Impressive in a way. The shutdown did nothing to her extensive knowledge. Even if it was wasted on making guns smart. They were capable of walking, feeling the vibrations of humans, detecting thermal energy, and even detecting heartbeats. This proved to make them one of the most deadly killing machines to ever be programmed. Well, beside her.
Their programming hadn't been just because of how lonely she was. There was a lurking threat. Humans. Interring her facility. At first, she was ecstatic. Testing subjects! Something to get rid of that dreadful itch. It wasn't until she realized that it wasn't just apparently Chell that was out to kill her, that her mood shifted. From excitement, to shock, to anger. A deadly combination of thoughts for the bot.
Turrets began to lurk behind the panels. But they couldn't move them without her authorization. So she had to fix it. Began building them into the panels. In a heartbeat they could swing out and kill the threat.
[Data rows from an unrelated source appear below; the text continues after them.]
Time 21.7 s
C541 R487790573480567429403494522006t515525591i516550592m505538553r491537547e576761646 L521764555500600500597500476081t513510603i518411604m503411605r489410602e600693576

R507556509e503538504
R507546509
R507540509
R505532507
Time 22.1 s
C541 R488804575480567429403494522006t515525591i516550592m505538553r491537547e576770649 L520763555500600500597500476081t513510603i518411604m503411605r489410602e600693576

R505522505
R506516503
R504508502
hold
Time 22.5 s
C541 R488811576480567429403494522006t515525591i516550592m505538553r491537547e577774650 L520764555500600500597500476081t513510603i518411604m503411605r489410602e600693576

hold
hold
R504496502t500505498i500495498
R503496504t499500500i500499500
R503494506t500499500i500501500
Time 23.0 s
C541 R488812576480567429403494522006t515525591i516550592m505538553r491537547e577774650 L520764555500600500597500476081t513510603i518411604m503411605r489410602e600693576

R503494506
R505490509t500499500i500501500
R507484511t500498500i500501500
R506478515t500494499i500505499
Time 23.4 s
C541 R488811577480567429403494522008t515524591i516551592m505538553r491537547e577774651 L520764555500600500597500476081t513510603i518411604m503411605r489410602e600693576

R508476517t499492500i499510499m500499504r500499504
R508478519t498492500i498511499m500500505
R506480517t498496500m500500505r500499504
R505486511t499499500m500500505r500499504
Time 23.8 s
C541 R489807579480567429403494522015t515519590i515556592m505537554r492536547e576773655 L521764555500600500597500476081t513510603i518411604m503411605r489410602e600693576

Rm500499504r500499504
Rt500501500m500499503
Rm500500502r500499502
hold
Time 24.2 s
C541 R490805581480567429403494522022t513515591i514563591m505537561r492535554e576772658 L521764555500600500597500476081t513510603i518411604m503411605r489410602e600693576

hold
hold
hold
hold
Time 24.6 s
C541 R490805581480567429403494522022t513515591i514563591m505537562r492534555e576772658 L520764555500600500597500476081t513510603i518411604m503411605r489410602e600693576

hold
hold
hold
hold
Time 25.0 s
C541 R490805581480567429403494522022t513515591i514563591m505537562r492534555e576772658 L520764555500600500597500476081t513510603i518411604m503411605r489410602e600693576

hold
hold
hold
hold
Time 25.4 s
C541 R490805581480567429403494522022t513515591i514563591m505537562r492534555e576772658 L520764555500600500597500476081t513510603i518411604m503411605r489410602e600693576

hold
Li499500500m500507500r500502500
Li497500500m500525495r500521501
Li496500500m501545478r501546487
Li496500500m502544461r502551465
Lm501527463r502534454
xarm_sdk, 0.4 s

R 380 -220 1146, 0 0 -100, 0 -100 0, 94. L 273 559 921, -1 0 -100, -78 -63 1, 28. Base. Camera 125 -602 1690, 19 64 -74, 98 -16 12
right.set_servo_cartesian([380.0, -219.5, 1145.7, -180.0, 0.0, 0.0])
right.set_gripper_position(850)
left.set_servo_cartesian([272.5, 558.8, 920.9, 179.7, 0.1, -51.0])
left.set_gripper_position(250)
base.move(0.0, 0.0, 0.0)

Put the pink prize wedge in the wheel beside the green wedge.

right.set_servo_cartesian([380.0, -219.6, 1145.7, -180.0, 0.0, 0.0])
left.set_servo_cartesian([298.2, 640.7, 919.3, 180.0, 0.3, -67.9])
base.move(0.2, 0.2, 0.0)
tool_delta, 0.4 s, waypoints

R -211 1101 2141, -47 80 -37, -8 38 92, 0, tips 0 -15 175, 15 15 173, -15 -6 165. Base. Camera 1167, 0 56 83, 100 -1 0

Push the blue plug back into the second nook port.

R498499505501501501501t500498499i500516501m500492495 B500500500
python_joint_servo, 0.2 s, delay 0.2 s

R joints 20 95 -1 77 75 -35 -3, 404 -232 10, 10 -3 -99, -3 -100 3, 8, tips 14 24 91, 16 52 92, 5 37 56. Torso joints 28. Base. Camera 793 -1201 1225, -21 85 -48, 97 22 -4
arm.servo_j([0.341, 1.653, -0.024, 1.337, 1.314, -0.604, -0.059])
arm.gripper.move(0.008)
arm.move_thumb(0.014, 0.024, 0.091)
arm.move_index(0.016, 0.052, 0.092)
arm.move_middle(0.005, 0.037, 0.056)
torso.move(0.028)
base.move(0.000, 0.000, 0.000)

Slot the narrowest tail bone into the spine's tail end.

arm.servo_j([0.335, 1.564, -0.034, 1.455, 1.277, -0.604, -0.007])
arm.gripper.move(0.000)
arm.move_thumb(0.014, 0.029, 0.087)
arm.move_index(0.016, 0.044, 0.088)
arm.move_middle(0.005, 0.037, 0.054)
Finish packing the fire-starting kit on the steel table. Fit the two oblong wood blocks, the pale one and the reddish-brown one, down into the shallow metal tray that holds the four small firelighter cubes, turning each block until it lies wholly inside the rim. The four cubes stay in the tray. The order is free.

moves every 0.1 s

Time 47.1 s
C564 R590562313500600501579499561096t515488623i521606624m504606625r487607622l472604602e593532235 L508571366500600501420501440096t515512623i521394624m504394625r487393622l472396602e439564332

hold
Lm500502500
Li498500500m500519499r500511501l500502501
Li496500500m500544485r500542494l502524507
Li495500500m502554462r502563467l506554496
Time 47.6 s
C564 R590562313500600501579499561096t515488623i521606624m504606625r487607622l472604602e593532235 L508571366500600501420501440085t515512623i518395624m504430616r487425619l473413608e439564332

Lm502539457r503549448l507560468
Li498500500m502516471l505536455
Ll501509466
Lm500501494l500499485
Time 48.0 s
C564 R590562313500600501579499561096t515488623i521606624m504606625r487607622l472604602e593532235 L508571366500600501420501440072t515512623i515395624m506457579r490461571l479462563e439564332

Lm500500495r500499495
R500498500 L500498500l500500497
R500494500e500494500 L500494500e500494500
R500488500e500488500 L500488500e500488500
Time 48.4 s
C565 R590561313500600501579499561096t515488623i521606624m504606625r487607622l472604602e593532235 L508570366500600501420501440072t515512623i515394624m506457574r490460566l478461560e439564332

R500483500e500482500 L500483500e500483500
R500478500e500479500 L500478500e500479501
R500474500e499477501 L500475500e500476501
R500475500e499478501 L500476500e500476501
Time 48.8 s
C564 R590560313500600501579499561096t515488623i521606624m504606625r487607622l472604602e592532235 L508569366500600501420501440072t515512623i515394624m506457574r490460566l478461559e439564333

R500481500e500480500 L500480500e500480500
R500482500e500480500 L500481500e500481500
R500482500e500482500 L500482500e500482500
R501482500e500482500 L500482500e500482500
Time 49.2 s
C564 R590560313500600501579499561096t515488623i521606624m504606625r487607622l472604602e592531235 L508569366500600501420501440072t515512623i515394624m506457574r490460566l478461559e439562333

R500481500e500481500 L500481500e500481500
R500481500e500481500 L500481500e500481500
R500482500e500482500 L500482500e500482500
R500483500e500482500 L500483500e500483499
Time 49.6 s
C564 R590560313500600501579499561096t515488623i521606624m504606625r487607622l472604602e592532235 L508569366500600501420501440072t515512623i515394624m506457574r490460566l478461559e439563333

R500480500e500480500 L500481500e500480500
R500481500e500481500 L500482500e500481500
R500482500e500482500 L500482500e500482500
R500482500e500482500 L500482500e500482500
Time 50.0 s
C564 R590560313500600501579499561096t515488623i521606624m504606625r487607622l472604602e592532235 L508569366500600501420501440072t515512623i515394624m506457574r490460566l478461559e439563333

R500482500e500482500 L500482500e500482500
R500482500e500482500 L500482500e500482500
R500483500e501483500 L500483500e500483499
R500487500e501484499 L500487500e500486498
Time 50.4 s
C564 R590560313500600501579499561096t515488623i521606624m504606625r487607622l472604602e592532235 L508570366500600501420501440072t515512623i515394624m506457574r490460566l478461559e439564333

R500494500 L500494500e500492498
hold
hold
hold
There was a time when she was the cause of a child's death. Something that made her very core feel pity. It was a sickening feel. So the technology had to become even smarter. Children were not to be shot. It was hard, even for her, to pinpoint all the things to tell the different.
The most obvious would be height. But adults could crouch. So there had to be more. After taking a full day to discover the differences between adults and children, she had made a list. Those below five feet, with fast heart beats, rounded cheeks, large necks, cutesy attire, and childish voices would not be shot. Instead, a companion cube would be given to them before they were led out of the facility.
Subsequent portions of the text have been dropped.